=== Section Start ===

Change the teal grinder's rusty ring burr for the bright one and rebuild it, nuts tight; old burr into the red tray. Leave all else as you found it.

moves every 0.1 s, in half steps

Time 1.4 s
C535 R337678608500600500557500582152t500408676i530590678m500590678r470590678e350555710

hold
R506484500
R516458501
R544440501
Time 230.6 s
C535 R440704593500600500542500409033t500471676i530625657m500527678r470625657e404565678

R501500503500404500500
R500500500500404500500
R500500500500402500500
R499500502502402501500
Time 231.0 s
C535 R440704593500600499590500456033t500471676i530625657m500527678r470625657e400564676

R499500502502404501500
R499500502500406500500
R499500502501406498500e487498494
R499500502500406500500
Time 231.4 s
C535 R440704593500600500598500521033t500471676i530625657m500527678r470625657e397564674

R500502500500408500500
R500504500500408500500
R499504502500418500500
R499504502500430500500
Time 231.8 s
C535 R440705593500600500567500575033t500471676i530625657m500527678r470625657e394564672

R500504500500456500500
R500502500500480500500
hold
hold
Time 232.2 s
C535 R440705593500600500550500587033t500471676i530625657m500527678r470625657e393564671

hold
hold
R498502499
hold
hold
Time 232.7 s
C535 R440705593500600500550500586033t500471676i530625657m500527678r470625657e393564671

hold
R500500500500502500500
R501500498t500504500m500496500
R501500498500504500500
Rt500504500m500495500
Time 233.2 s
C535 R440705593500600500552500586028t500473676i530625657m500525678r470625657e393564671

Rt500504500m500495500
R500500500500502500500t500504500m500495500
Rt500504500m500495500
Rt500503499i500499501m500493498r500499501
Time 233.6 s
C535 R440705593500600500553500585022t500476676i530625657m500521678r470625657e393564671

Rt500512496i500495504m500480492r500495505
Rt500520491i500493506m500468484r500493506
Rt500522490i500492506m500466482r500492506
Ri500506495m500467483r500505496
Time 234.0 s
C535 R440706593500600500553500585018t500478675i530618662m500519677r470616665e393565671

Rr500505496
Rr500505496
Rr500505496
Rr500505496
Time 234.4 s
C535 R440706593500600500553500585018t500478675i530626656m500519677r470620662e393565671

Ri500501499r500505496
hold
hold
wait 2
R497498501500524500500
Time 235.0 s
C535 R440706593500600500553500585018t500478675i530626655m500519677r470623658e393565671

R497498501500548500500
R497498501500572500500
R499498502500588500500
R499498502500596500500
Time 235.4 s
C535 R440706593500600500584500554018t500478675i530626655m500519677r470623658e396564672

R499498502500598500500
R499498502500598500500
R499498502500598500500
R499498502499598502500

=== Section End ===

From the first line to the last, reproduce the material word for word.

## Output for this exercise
Change the teal grinder's rusty ring burr for the bright one and rebuild it, nuts tight; old burr into the red tray. Leave all else as you found it.

moves every 0.1 s, in half steps

Time 1.4 s
C535 R337678608500600500557500582152t500408676i530590678m500590678r470590678e350555710

hold
R506484500
R516458501
R544440501
Time 230.6 s
C535 R440704593500600500542500409033t500471676i530625657m500527678r470625657e404565678

R501500503500404500500
R500500500500404500500
R500500500500402500500
R499500502502402501500
Time 231.0 s
C535 R440704593500600499590500456033t500471676i530625657m500527678r470625657e400564676

R499500502502404501500
R499500502500406500500
R499500502501406498500e487498494
R499500502500406500500
Time 231.4 s
C535 R440704593500600500598500521033t500471676i530625657m500527678r470625657e397564674

R500502500500408500500
R500504500500408500500
R499504502500418500500
R499504502500430500500
Time 231.8 s
C535 R440705593500600500567500575033t500471676i530625657m500527678r470625657e394564672

R500504500500456500500
R500502500500480500500
hold
hold
Time 232.2 s
C535 R440705593500600500550500587033t500471676i530625657m500527678r470625657e393564671

hold
hold
R498502499
hold
hold
Time 232.7 s
C535 R440705593500600500550500586033t500471676i530625657m500527678r470625657e393564671

hold
R500500500500502500500
R501500498t500504500m500496500
R501500498500504500500
Rt500504500m500495500
Time 233.2 s
C535 R440705593500600500552500586028t500473676i530625657m500525678r470625657e393564671

Rt500504500m500495500
R500500500500502500500t500504500m500495500
Rt500504500m500495500
Rt500503499i500499501m500493498r500499501
Time 233.6 s
C535 R440705593500600500553500585022t500476676i530625657m500521678r470625657e393564671

Rt500512496i500495504m500480492r500495505
Rt500520491i500493506m500468484r500493506
Rt500522490i500492506m500466482r500492506
Ri500506495m500467483r500505496
Time 234.0 s
C535 R440706593500600500553500585018t500478675i530618662m500519677r470616665e393565671

Rr500505496
Rr500505496
Rr500505496
Rr500505496
Time 234.4 s
C535 R440706593500600500553500585018t500478675i530626656m500519677r470620662e393565671

Ri500501499r500505496
hold
hold
wait 2
R497498501500524500500
Time 235.0 s
C535 R440706593500600500553500585018t500478675i530626655m500519677r470623658e393565671

R497498501500548500500
R497498501500572500500
R499498502500588500500
R499498502500596500500
Time 235.4 s
C535 R440706593500600500584500554018t500478675i530626655m500519677r470623658e396564672

R499498502500598500500
R499498502500598500500
R499498502500598500500
R499498502499598502500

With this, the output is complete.